I used a small piece of maple and some plywood scraps to make the runners. I made a few test cuts with the plywood to fine-tune the sizing. Then I used the maple board to cut the width of my runners.
Basic Table Saw Sled
Here’s a great place to start: this plan will show you how to make two table saw sleds: one for crosscuts and another for 45° miter cuts. Whatever type of table saw you use – from a small jobsite table saw to a large cabinet table saw – these two simple jigs will enable you to make a wide range of precise cuts.
This is also an excellent example of how to present plans. The instructions are simple, the pictures are helpful, and there are even diagrams showing the pieces of wood you’ll need to cut out in order to build the sleds. This is a fantastic resource.
Simple and Precise Crosscut Sled
A video showing how to make a simple crosscut sled for your table saw can be found here. The presenter in this video starts by describing why he wants to make a crosscut sled for his newly updated table saw before discussing how he went about doing so.
We enjoy videos in which Dryers and Woodworkers discuss their thought processes, giving you a glimpse into what is going on in their heads as they consider how to solve a dilemma.

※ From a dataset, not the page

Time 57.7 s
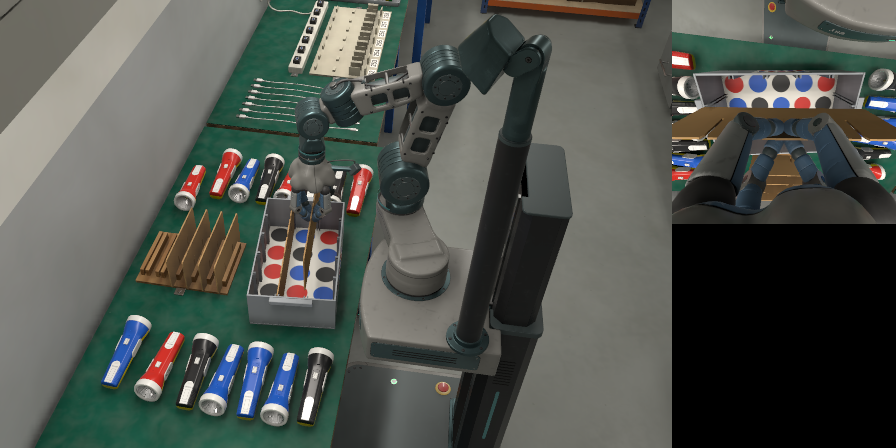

It helps us later on when we’re thinking about our own DIY projects.
We really like how he walks you through some of the issues he encountered and how he attempted to resolve them. Overall, this is an interesting video that is well worth watching.
Easy Table Saw Sled
The Instructorless website is a veritable treasure chest of simple plans for DIY projects, and that’s where we found this plan for making your own quick table saw sled. One aspect of this plan – like several others on the same web – that we like is that it is written for beginners, thoroughly describing it without assuming any prior experience.
Instead of thinking that anyone reading the document already knows what a “crosscut” is, the creator of this plan takes a few moments to clarify what it is. This makes it an excellent choice for someone who is just getting started in the world of woodworking and has little experience. If that fits you, this is probably the first strategy you can try.

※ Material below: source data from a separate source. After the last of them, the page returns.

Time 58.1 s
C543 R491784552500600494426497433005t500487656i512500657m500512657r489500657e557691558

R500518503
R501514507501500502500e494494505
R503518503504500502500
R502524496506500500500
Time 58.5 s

Table Saw Extension and Crosscut Sled
This is an informative video to enjoy. This enthusiastic You Tuber not only shows you how to make a crosscut sled, but also how to make a storage area for it on the side, as well as a table saw extension table.
Of course, why wouldn’t you do all of that in one simple project?1erwz We like his energy, and his video is simple and easy to follow. It’s entertaining to watch him work as well as to see his development take shape. Another video that is well worth your time.